The colony diameters after 7 d were 30.4×32.2 mm on MEA and 45.3×43.3 mm on PDA. The surface colors were light brownish gray (Munsell color notation: 2.5Y 9/2) to light gambogeish gray (Munsell color notation: 5Y 8/2) in MEA and light brownish gray (Munsell color notation: 2.5Y 9/2) in PDA, Colonies had a texture similar to cotton with irregular margin and no exudate. Hyphae were clearly observed in the filamentous form. The reverse was light gamboge (Munsell color notation: 2.5Y 8/8) to amberish gray (Munsell color notation: 10Y 8/2) in MEA and light gambogeish gray (Munsell color notation: 7.5Y 8/2) in PDA. Conidia measured about 7.4-9.7×5.9-8.7 μm (n=20) were circular or elliptical with dark grayish brown (Munsell color notation: 2.5Y 3/2) and showed no septa inside. Conidiogenous cells are ampulliform or elliptical with hyaline and internal granules exit, gradually turning brownish gray (Munsell color notation: 5Y 6/2) over time (Fig. 1; Table1).

Specimen examined: Gongju-si, Chungcheongnam-do, Korea, 36°20'8.79''N, 127°11'9.72''E, 2023.4.8., isolated from the stem of Pseudosasa japonica, strain KACC 410370, GenBank no. OR687572 (ITS), OR687573 (LSU) and OR715105 (TUB2)

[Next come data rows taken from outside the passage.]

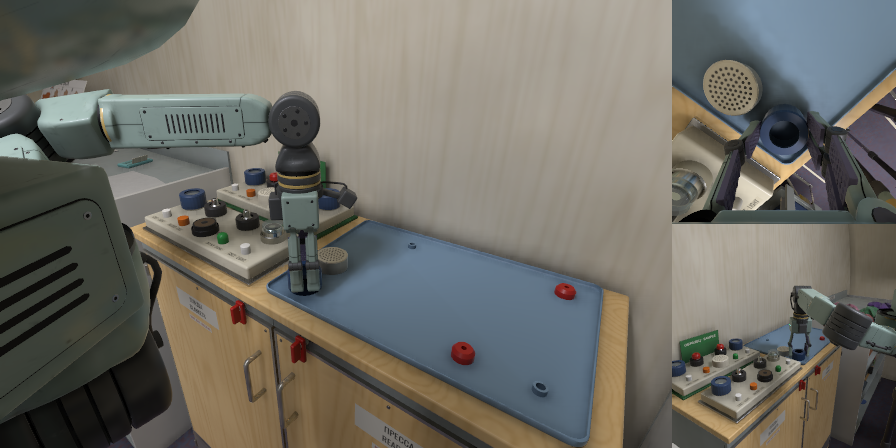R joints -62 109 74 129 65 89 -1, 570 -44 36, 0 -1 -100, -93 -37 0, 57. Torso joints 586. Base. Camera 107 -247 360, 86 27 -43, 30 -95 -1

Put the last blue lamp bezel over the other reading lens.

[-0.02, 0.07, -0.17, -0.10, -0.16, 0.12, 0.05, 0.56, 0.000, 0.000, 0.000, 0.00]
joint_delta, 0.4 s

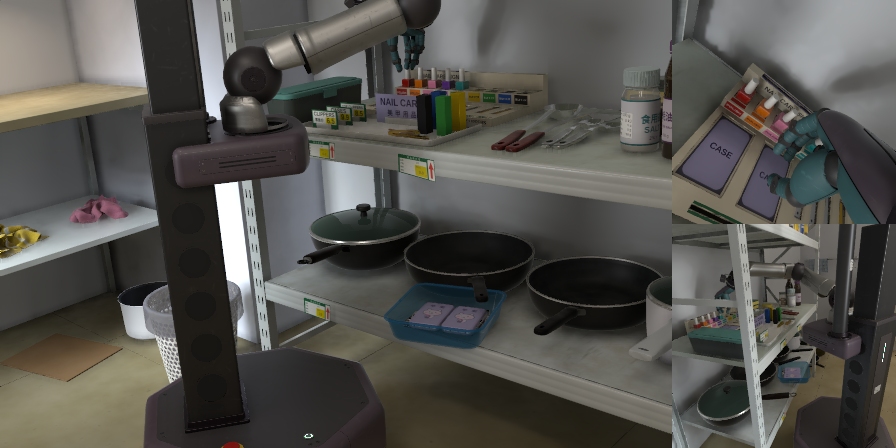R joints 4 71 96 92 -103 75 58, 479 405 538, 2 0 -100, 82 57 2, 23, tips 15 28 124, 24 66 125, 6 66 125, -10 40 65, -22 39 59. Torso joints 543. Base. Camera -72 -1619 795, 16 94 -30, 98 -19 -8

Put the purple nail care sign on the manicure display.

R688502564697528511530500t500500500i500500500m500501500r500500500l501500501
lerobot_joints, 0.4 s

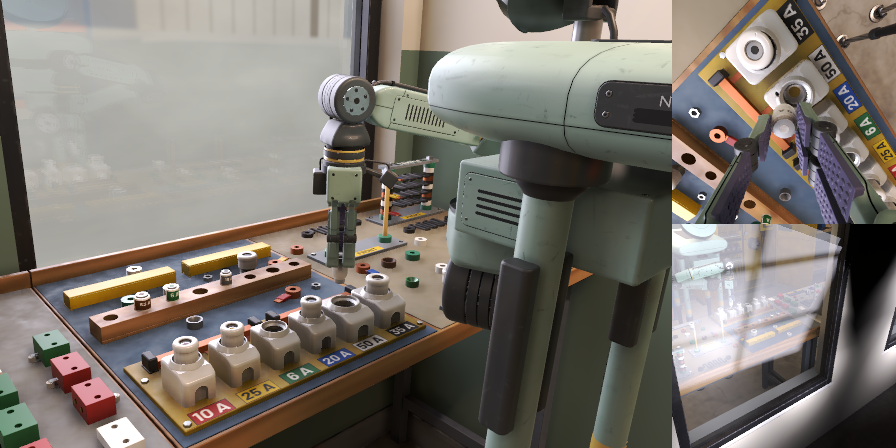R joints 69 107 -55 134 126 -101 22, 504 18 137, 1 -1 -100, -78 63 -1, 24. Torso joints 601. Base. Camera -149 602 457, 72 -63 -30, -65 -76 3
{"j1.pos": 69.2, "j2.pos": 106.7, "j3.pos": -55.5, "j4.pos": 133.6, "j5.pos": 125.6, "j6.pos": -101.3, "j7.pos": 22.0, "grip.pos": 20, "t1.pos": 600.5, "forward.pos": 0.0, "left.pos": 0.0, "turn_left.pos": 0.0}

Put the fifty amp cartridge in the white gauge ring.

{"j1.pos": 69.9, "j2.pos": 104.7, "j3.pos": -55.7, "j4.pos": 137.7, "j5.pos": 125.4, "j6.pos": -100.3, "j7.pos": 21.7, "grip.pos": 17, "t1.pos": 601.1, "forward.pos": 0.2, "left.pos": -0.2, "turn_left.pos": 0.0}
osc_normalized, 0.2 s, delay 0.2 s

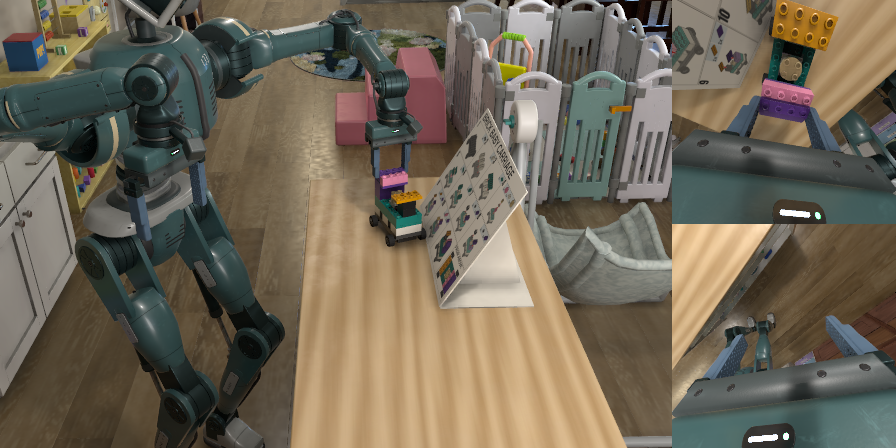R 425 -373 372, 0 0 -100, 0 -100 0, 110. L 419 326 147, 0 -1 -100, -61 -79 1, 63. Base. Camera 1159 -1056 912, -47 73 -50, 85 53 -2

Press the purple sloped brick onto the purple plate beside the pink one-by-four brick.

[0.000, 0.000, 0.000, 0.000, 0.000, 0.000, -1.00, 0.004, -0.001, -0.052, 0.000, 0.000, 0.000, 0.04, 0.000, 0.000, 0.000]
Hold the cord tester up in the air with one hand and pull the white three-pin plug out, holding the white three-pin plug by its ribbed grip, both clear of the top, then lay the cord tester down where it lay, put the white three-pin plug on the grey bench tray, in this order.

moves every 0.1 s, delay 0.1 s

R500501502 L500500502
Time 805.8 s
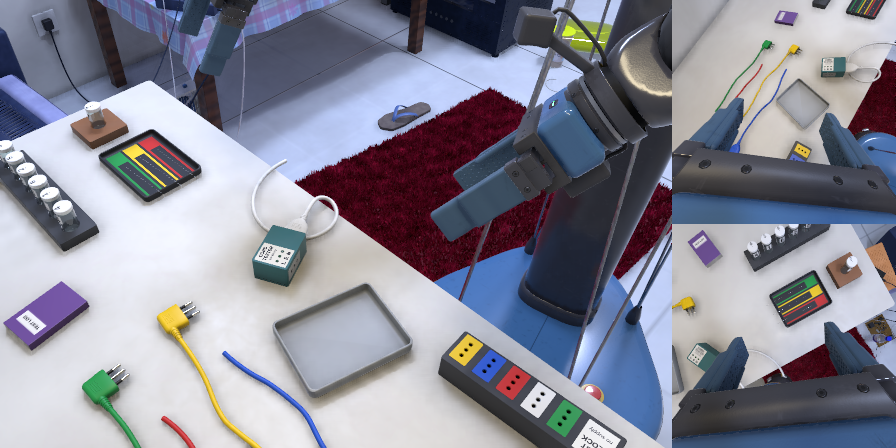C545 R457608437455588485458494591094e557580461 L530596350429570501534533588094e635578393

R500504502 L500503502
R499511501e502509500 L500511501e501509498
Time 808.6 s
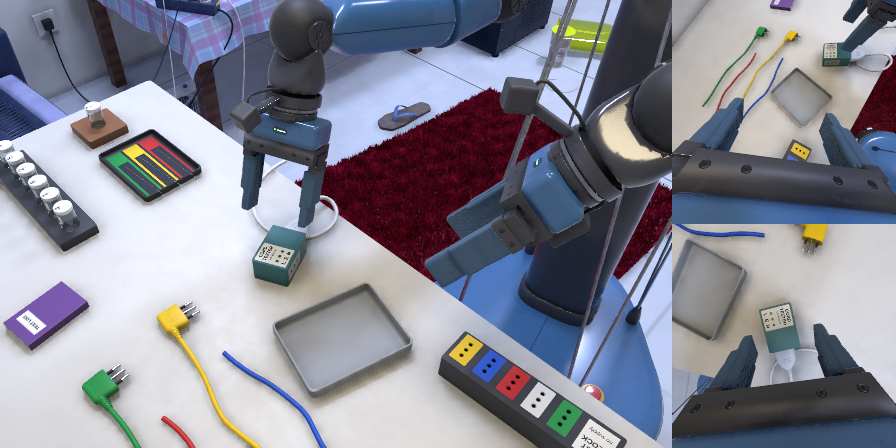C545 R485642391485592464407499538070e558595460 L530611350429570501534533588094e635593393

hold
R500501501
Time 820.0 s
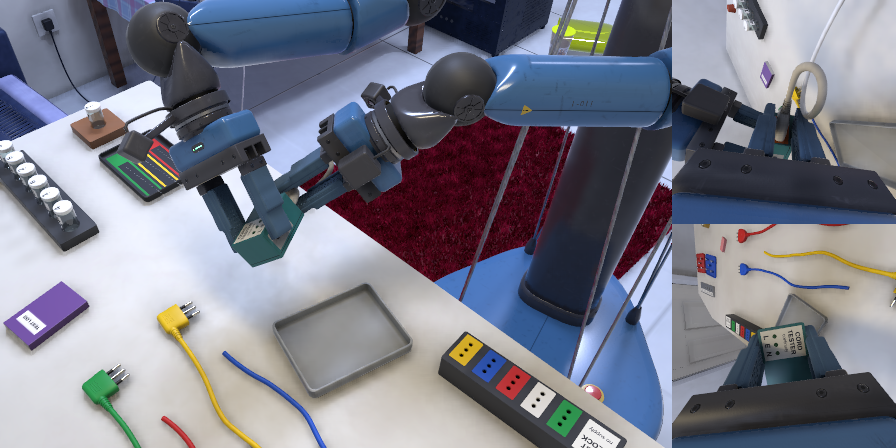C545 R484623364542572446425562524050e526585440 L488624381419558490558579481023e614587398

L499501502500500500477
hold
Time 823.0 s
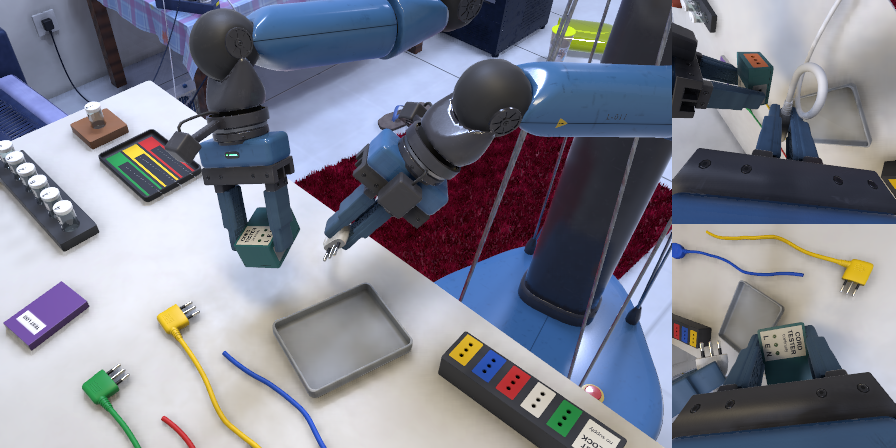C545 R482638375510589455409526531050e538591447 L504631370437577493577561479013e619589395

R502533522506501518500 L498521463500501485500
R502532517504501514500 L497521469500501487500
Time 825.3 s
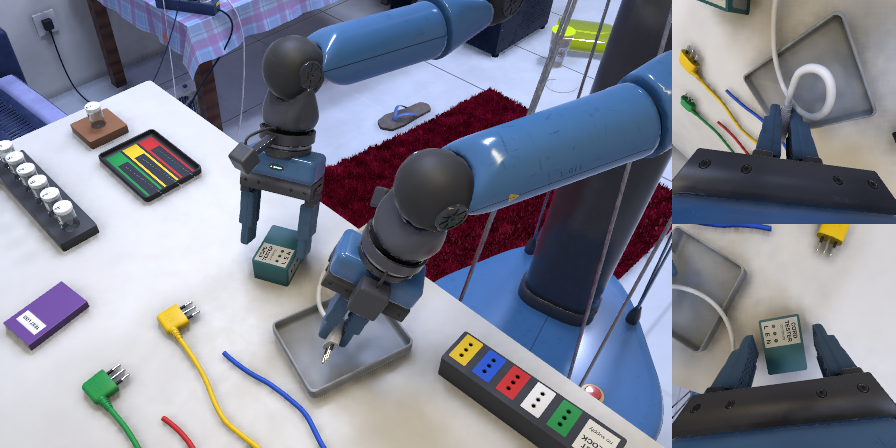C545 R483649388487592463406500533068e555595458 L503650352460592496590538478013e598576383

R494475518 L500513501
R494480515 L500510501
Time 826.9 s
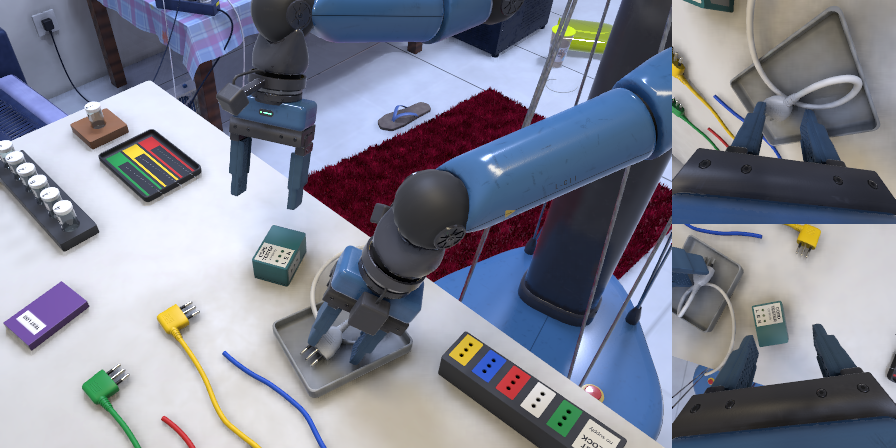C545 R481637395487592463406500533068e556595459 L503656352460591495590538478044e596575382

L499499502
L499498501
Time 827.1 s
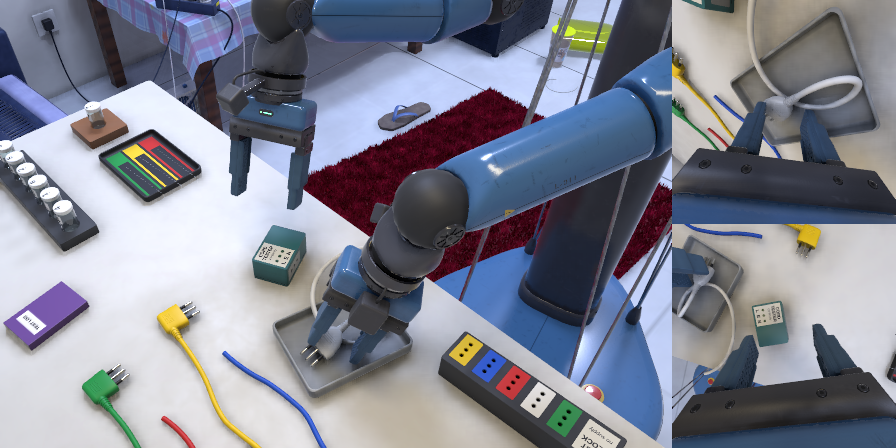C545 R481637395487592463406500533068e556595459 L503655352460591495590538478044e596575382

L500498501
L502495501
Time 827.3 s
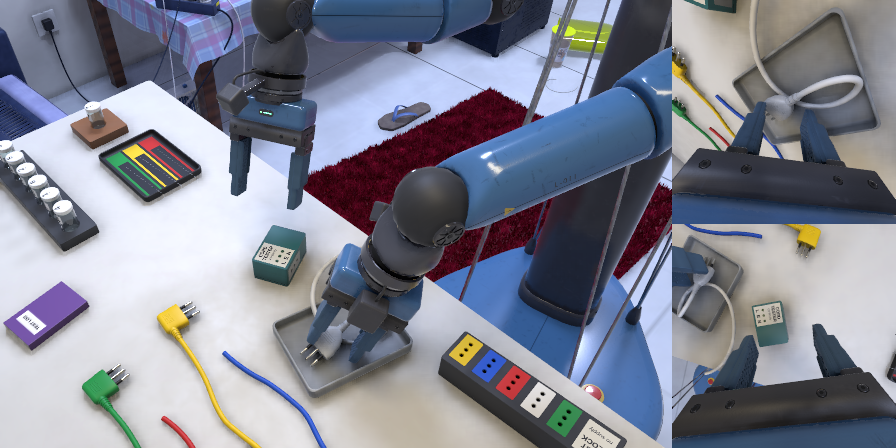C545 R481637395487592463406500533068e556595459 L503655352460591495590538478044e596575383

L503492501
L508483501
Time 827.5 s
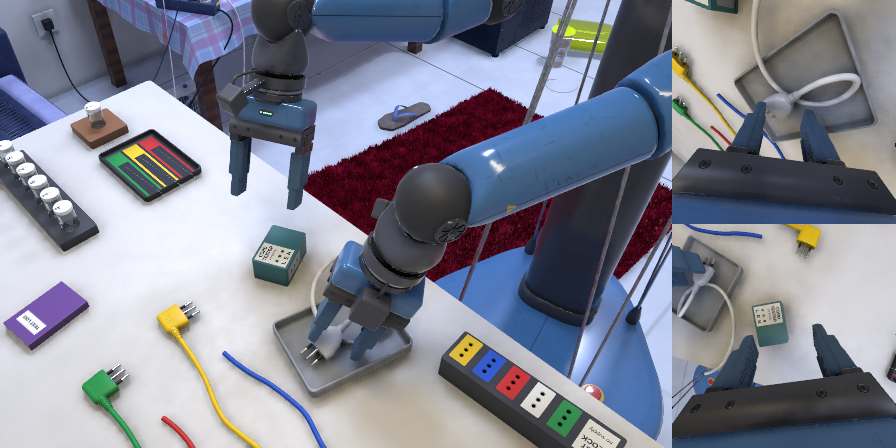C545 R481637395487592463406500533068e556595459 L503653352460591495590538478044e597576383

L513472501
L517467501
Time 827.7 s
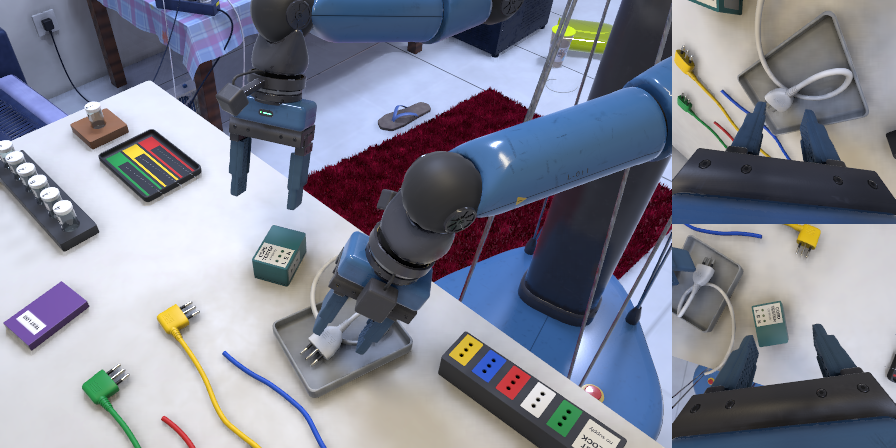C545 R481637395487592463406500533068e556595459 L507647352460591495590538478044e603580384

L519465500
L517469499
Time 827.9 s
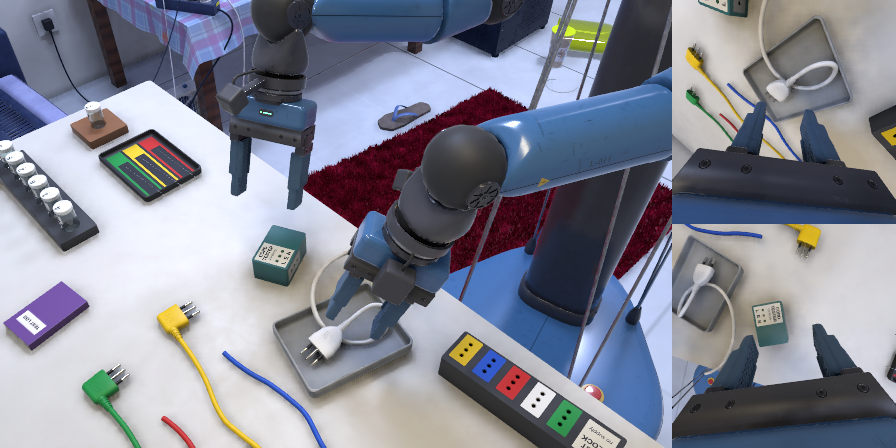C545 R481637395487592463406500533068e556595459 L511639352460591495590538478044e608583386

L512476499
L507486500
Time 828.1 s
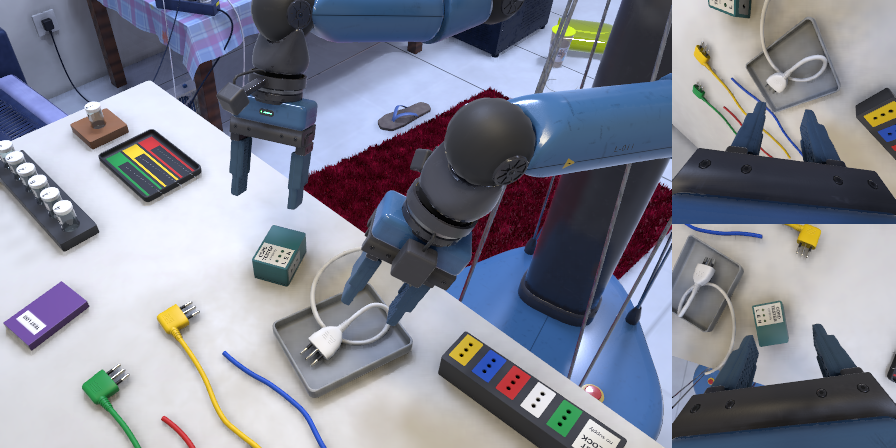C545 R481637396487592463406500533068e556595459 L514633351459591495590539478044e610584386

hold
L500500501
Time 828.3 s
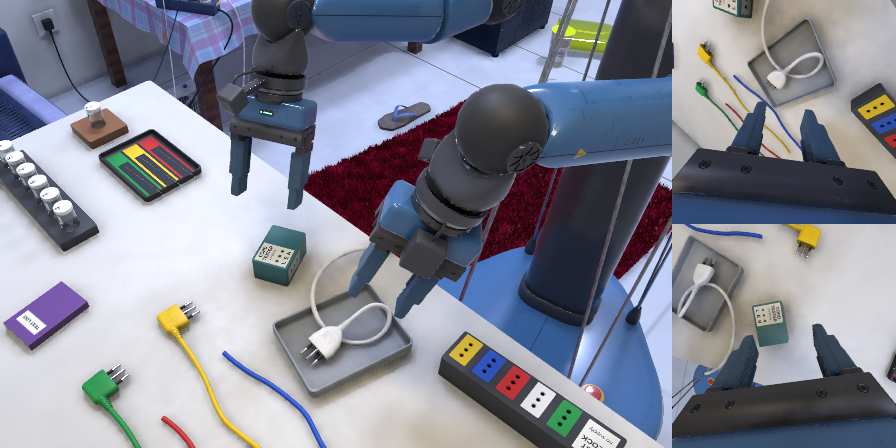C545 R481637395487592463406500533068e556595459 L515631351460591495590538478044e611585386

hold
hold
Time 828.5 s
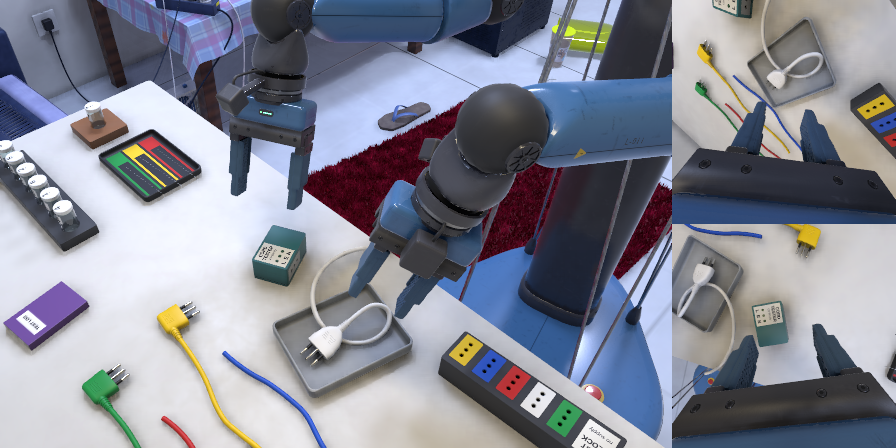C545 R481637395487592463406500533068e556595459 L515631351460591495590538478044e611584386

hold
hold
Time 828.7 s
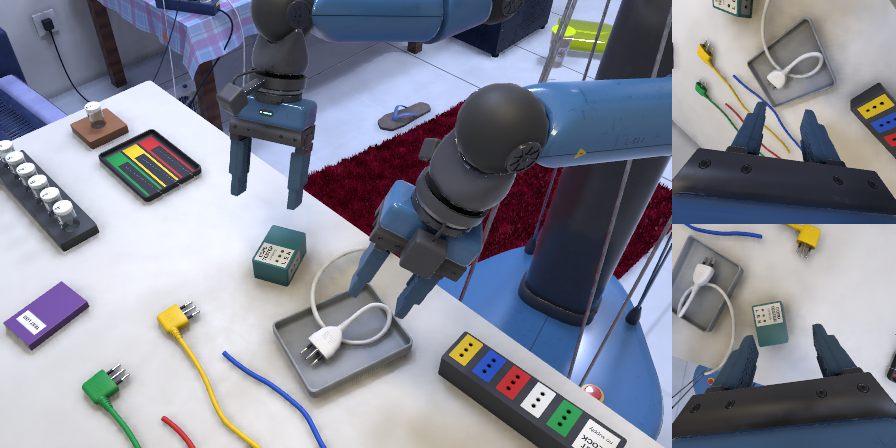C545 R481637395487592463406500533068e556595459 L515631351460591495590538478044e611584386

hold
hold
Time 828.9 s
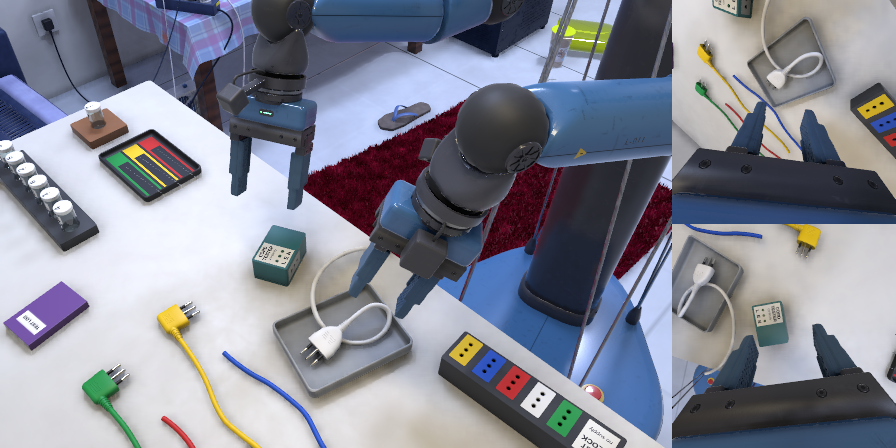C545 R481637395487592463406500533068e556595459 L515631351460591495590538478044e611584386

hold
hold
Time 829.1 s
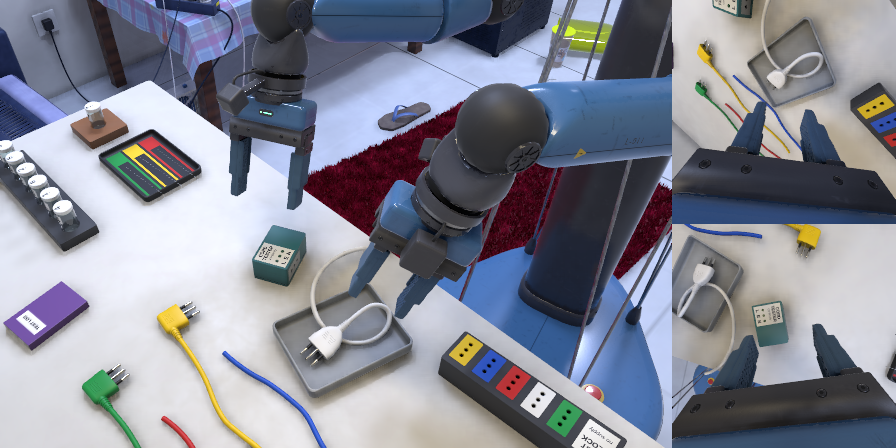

Note: The genus Apiospora lives in various environments, such as ocean, soil, and plants. [8]. In Korea, some unrecorded and new species of Apiospora and Arthrinium have been isolated and reported from the ocean and soil [19-21]. Four species of Apiospora as plant endophytes were reported recently [6], but continuous research is needed when compared to the global records of the Apiospora spp. A. pseudosinensis was previously collected from the Netherlands in 2012 and China in 2022, and all of strains were isolated from bamboo leaves [10,22]. However, we need to gather more information about the host plants and geographical distribution of A. pseudosinensis. In this study, the nucleotide sequences of ITS including 5.8S ribosomal DNA, LSU, and TUB2, were analyzed and used for the molecular identification of A. pseudosinensis. Each sequence was shown all 100% homology with ITS region of A. pseudosinensis (NR 121559), 28S ribosomal DNA of A. pseudosinensis (NG 042784) and TUB2 region of A. pseudosinensis (OP573272) (Fig. 2). A number of secondary metabolite studies have been conducted on Apiospora spp. For example, A. pseudosinensis has been found to produce substances that increase cell proliferation through phosphorylation of estrogen receptor-α. Therefore, this kind of research on the major fungal resource of secondary metabolites leads to industrial and pharmaceutical applications [23,24]. As mentioned above, the the availability of secondary metabolites and the problem of taxonomy are continually discussed, therefore, further taxonomic studies and elucidation of secondary metabolites of Apiospora spp. should be undertaken.